Essentially, VRE will need two elements, (1) your application or workflow wrapped within a VRE RUNNER, and (2) metadata annotating it (i.e. input files requirements, descriptions). The following steps describe how to achieve it.

  • Step 1       Define your tool's input and output files. Build job execution files for testing the RUNNER.
  • Step 2       Prepare a new VRE RUNNER wrapping your application.
  • Step 3       Annotate and submit the new VRE tool
  • Step 4       Test and debug the new tool from the VRE user interface
  • Step 5       (optional) Prepare a web page to display a summary report on each execution
  • Step 6       Provide documentation for the new tool

STEP 1: Pre-define your tool to build a test set of VRE job execution files

VRE job execution files are two JSON files. In production, these will be generated by the VRE server on each execution initiated by the user at the web interface. This data should be consumed by the RUNNER wrapping your application.

VRE job execution files Description
Run configuration file
i.e. config.json
contains the list of input file selected by the user for a particular run, the values of the arguments, and the list of expected output files.
Infiles' metadata file
i.e. in_metadata.json
contains the metadata of the input files listed as in config.json, including information like the absolute file path

Additionally, is handy to have a shell script with the execution command line of the RUNNER (i.e. test.sh). The 2 previous files are passed in as arguments.

Defining which are the input files and arguments that your tool will consume is essential to build the VRE job execution files. There are two ways of creating it:

  • Manual approach:

    Manually generate the 2 files following the corresponding JSON schemes and taking as reference some examples

  • VRE web interface approach:

    Use the tool's developer admin panel to created these files. The user interface include web forms that allows the edition and validation of a JSON document gathering data about the input files and arguments. If you provide data about your local development environment (i.e. working directories or the location of test input files, VRE will generate a config.json and a in_metadata.json for downloading.

    • Where: in the left navigation menu, Admin → My Tools → Development → (+) Add new tool
    • Requirements: user account with "tool developer" rights

Note:
schemes are being adapted to each VRE project. If the list of accepted values for data-type or file-type is not covering your use-case, just contact us. We'll extend the supported metadata.


STEP 2: Prepare a VRE RUNNER wrapping your application

VRE RUNNERs are pieces of code that work as adapters between the VRE server and each of the integrated applications or pipelines. Eventually, the RUNNER should:

  1. Consume the VRE job execution files that will be generated when a user submits a new job from the web interface,
  2. Run locally the wrapped application or pipeline, and
  3. Generate a list of output files, information that the VRE server will use to register and display the files at users' workspace.

For preparing the RUNNER, the easiest option is to take as reference a RUNNER template and use it as skeleton to wrap your own application. The template includes a couple of python classes that parse and load VRE job execution files into python dictionaries. The template includes a method that you can customize at your convenience to call the application, module or pipeline to be integrated.

Step-by-step

  1. Fork or clone the repository of the RUNNER template in your local development environment.
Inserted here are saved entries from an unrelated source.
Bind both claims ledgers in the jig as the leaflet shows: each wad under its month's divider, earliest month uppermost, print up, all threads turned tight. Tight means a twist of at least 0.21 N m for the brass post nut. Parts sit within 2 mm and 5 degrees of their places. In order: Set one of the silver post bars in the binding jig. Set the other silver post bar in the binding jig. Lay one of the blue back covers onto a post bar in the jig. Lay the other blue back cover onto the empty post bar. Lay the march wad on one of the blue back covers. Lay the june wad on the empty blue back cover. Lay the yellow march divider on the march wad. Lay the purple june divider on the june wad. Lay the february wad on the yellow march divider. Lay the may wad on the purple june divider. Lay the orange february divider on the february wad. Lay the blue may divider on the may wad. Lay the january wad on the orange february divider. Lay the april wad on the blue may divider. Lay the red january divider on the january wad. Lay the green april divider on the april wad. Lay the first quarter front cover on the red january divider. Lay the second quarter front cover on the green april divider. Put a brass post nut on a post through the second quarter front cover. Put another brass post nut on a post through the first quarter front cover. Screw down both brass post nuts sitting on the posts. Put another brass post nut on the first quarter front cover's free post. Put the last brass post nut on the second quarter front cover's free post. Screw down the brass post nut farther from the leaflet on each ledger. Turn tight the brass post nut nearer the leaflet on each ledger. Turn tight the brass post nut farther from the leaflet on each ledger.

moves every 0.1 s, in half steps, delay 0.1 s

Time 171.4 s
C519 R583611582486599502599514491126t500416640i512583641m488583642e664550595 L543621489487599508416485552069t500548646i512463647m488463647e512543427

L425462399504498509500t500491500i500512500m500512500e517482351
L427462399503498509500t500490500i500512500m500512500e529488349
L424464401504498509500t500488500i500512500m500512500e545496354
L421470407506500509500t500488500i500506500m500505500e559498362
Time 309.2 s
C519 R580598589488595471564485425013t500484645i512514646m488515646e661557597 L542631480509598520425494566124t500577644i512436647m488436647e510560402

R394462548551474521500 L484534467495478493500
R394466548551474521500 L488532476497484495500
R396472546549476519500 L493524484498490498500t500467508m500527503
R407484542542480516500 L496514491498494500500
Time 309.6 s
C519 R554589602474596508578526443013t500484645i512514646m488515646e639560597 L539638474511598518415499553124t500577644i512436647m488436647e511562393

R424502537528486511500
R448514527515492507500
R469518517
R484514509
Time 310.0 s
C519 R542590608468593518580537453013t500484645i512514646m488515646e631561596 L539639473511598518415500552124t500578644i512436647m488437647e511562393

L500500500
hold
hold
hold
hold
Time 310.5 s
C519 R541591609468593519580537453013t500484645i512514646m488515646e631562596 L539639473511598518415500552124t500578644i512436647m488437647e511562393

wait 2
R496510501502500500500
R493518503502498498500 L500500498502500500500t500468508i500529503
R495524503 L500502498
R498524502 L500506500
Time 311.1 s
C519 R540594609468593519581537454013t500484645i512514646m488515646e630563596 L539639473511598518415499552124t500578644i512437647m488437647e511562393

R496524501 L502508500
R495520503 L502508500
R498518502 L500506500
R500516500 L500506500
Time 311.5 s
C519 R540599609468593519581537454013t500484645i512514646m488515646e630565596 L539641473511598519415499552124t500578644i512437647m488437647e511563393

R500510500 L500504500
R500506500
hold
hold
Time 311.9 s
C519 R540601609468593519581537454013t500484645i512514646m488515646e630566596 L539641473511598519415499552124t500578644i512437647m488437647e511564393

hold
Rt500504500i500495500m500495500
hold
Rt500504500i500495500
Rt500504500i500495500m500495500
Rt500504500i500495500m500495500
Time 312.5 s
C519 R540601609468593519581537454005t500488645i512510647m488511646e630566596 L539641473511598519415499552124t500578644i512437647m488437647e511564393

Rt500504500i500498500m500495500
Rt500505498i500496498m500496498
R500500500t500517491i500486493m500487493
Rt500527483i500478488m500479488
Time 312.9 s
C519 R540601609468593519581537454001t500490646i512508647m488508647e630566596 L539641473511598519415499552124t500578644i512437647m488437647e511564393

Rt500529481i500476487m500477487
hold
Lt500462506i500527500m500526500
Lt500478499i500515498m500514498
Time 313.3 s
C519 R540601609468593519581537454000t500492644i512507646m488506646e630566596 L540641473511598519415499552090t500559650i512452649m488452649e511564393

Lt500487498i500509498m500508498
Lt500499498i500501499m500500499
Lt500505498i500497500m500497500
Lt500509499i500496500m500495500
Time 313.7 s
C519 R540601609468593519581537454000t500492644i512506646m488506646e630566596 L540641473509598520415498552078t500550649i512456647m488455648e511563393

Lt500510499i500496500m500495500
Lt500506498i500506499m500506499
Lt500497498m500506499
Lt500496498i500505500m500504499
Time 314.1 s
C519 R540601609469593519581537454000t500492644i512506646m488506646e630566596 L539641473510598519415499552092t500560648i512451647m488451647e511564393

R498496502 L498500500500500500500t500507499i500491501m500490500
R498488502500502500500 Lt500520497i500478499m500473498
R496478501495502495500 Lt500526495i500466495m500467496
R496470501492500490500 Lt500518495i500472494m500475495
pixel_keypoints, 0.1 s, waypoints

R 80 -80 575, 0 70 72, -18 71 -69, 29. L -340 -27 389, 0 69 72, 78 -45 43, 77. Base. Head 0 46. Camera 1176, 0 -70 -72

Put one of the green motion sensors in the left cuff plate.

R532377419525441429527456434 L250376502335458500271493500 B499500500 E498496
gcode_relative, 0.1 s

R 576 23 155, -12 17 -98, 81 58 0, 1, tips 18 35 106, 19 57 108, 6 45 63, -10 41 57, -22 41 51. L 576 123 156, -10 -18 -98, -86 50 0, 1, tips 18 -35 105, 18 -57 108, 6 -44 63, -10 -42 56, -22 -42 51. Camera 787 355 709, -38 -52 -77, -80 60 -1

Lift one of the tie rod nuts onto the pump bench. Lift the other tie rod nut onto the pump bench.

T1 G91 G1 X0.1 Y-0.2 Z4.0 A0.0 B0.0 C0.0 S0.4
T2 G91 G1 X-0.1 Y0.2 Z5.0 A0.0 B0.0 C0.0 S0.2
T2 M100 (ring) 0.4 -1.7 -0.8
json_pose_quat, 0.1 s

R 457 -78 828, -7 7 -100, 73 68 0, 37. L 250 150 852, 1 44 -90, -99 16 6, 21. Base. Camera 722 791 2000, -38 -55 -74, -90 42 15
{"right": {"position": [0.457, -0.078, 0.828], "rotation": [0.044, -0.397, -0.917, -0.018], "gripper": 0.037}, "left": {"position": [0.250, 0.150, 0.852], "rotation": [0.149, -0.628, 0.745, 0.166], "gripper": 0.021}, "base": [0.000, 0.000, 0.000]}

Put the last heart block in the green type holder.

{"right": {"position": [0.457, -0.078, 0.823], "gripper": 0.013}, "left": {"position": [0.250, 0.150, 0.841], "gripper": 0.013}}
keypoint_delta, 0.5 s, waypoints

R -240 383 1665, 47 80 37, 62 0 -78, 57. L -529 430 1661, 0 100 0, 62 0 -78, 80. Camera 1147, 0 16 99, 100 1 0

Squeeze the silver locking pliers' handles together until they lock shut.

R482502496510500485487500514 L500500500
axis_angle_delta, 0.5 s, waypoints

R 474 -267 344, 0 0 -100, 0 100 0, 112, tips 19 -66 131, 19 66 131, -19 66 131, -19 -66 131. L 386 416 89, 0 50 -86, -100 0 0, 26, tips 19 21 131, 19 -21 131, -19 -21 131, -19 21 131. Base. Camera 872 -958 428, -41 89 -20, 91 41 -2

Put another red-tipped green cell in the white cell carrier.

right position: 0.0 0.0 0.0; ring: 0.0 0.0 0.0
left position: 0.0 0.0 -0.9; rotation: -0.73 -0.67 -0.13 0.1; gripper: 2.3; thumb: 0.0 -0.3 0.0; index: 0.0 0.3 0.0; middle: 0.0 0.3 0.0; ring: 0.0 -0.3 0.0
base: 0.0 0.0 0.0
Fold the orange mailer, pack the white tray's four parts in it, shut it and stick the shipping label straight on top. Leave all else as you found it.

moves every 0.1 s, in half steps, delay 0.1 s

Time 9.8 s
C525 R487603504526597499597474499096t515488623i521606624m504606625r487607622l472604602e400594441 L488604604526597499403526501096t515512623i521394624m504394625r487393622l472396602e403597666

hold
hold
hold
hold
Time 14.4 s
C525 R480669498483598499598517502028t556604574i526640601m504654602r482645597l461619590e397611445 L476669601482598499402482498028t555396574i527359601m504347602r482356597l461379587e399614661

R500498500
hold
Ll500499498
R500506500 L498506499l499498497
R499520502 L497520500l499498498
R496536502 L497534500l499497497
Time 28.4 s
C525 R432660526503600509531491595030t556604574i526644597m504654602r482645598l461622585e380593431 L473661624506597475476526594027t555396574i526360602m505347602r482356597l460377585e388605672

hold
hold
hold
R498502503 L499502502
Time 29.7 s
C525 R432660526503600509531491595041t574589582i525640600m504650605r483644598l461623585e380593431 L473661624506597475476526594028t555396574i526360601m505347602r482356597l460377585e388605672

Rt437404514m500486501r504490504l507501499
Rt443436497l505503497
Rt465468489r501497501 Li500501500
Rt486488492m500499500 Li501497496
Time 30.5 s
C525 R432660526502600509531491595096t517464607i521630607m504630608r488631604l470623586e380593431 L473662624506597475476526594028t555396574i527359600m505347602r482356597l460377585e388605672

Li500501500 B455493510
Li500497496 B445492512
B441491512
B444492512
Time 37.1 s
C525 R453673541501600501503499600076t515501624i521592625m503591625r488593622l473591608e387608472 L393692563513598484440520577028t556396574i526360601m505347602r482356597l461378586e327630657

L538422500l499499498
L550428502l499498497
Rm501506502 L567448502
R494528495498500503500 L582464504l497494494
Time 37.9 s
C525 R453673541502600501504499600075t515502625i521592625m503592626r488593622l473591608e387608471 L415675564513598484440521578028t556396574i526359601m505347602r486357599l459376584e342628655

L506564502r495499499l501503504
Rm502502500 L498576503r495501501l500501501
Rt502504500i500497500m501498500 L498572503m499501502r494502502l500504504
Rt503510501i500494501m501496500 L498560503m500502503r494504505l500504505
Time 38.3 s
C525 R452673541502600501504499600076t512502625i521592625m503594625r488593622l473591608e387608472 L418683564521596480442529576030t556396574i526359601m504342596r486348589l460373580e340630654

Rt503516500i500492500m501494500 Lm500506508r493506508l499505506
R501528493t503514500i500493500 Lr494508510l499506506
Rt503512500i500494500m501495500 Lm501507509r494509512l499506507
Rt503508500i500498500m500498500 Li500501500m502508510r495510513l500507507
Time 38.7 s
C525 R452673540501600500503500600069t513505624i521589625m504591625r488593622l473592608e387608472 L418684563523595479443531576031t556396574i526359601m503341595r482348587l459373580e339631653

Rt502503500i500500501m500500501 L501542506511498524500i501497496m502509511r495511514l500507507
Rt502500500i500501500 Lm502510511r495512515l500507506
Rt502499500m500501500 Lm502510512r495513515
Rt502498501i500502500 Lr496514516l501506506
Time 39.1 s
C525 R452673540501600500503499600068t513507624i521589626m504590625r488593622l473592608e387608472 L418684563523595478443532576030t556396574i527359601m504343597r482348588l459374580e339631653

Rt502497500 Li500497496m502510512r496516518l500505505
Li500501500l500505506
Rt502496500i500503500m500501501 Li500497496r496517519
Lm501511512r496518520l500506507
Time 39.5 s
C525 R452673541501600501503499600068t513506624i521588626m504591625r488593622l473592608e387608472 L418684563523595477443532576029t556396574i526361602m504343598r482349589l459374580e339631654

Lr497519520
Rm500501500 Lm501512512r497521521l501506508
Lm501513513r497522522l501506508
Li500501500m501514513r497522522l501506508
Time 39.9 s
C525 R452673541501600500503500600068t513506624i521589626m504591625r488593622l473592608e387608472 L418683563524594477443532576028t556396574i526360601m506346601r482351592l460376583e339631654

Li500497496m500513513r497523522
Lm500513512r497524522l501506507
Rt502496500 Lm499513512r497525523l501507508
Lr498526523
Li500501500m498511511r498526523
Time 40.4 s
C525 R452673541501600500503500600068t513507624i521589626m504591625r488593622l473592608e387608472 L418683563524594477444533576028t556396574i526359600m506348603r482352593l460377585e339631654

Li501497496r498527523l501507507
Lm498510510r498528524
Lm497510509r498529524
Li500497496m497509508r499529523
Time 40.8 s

    RUNNER template repository
    https://github.com/inab/vre_template_tool documentation
  2. (optional) Run the hello_word example. The RUNNER template is initially configured to "wrap" an application called hello.py. It demonstrates the overall flow of a VRE RUNNER.

  3. Include your own job execution files in the repository. You can copy the JSON files generated in STEP 1 into the test/ folder of the repository to replace the basic hello_word example. They should contain the input files and arguments for a test execution of your tool. You can try again to run the RUNNER as above, but now it's going to fail, as the RUNNER is still expecting the arguments and the input files of the hello_word example.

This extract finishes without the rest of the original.